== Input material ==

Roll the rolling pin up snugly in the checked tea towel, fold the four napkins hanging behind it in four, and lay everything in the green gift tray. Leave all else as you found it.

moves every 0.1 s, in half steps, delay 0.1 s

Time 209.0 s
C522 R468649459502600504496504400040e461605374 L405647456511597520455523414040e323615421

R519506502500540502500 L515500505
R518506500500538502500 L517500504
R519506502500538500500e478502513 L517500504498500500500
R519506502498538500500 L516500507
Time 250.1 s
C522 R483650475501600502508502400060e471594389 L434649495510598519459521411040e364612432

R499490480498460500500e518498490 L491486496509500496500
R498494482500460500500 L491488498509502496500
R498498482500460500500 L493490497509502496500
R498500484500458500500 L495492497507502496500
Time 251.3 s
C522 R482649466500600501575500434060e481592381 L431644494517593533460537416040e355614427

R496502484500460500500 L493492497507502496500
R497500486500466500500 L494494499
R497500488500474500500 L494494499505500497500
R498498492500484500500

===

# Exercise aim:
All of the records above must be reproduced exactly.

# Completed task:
Roll the rolling pin up snugly in the checked tea towel, fold the four napkins hanging behind it in four, and lay everything in the green gift tray. Leave all else as you found it.

moves every 0.1 s, in half steps, delay 0.1 s

Time 209.0 s
C522 R468649459502600504496504400040e461605374 L405647456511597520455523414040e323615421

R519506502500540502500 L515500505
R518506500500538502500 L517500504
R519506502500538500500e478502513 L517500504498500500500
R519506502498538500500 L516500507
Time 250.1 s
C522 R483650475501600502508502400060e471594389 L434649495510598519459521411040e364612432

R499490480498460500500e518498490 L491486496509500496500
R498494482500460500500 L491488498509502496500
R498498482500460500500 L493490497509502496500
R498500484500458500500 L495492497507502496500
Time 251.3 s
C522 R482649466500600501575500434060e481592381 L431644494517593533460537416040e355614427

R496502484500460500500 L493492497507502496500
R497500486500466500500 L494494499
R497500488500474500500 L494494499505500497500
R498498492500484500500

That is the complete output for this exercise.